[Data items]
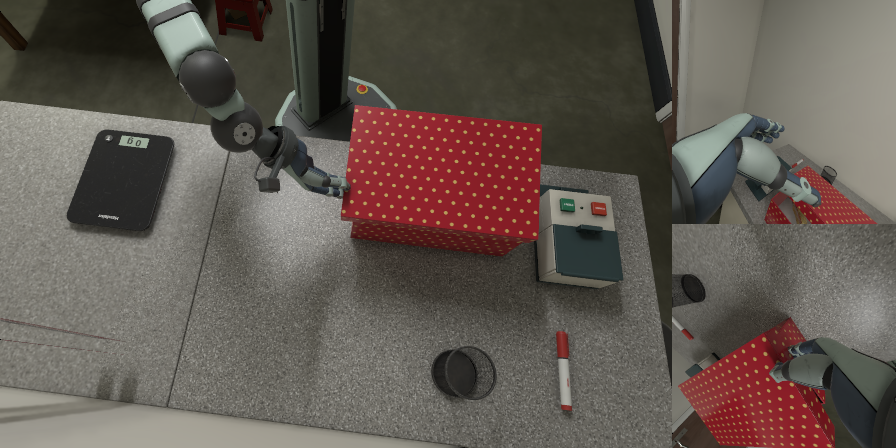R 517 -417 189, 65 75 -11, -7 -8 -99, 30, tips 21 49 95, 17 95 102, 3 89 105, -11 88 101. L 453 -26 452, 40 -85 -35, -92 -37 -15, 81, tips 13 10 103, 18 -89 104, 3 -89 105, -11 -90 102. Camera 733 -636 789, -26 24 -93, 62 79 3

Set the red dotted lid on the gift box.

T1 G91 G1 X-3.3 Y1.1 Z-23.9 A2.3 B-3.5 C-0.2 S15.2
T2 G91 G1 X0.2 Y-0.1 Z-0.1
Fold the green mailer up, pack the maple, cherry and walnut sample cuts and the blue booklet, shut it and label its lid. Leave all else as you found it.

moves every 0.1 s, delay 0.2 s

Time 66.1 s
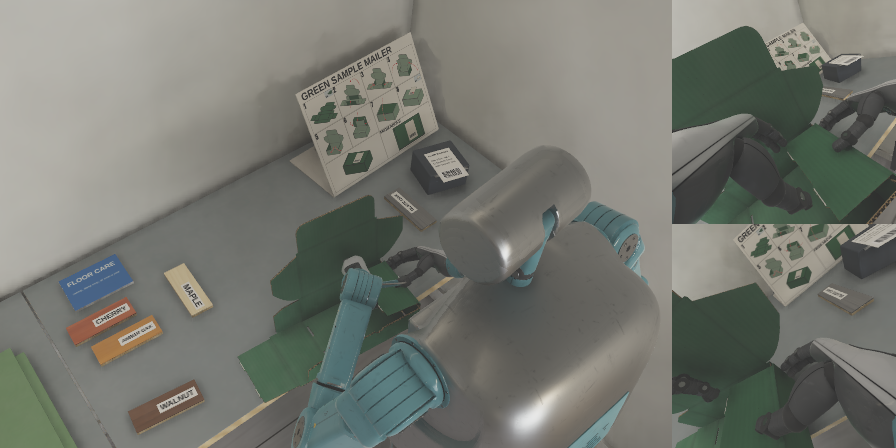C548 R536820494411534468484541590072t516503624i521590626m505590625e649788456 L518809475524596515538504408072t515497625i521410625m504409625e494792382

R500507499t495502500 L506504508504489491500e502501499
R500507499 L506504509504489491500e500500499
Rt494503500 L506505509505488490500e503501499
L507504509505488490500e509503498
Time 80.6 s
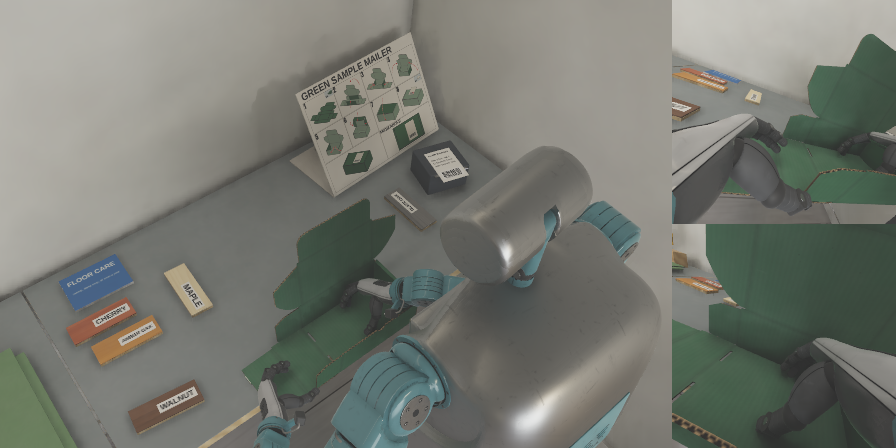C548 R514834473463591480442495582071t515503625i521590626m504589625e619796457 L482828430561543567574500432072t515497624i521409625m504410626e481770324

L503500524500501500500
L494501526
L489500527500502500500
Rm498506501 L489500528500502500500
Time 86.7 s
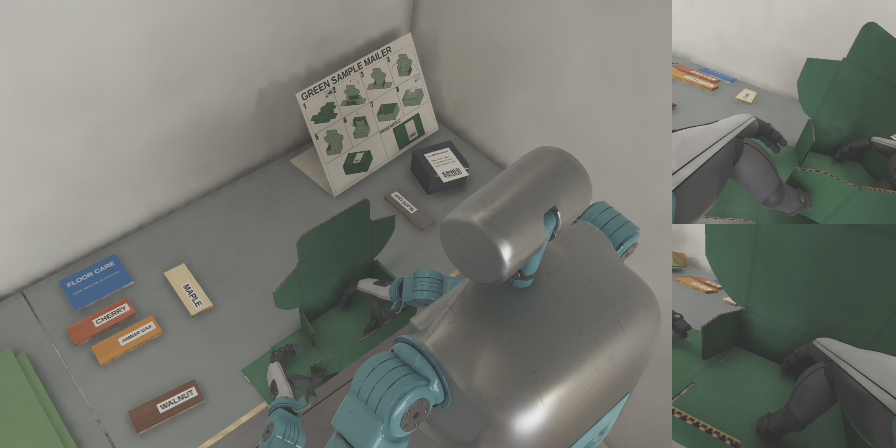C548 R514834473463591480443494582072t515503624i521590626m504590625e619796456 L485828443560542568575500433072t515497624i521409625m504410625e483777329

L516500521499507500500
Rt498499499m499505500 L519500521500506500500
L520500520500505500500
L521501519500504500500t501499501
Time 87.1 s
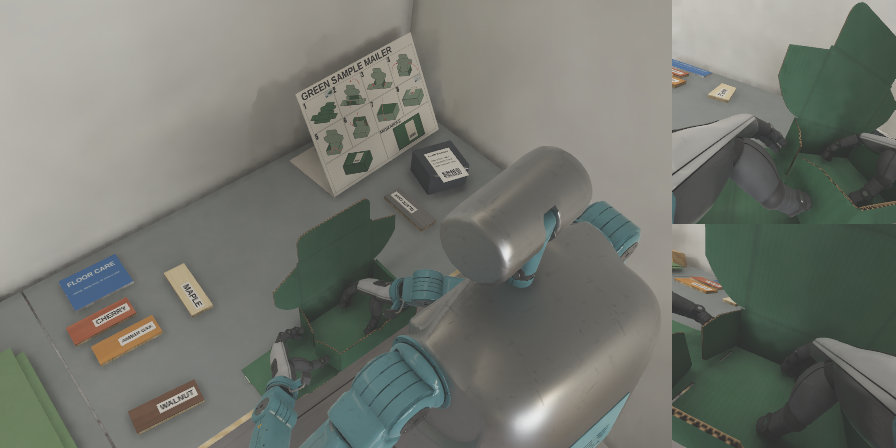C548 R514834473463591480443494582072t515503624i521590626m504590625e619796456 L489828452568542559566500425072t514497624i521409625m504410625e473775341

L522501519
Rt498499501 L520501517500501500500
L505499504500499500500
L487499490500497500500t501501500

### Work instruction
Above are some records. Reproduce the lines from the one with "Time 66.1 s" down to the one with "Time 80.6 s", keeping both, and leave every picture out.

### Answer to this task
Time 66.1 s
C548 R536820494411534468484541590072t516503624i521590626m505590625e649788456 L518809475524596515538504408072t515497625i521410625m504409625e494792382

R500507499t495502500 L506504508504489491500e502501499
R500507499 L506504509504489491500e500500499
Rt494503500 L506505509505488490500e503501499
L507504509505488490500e509503498
Time 80.6 s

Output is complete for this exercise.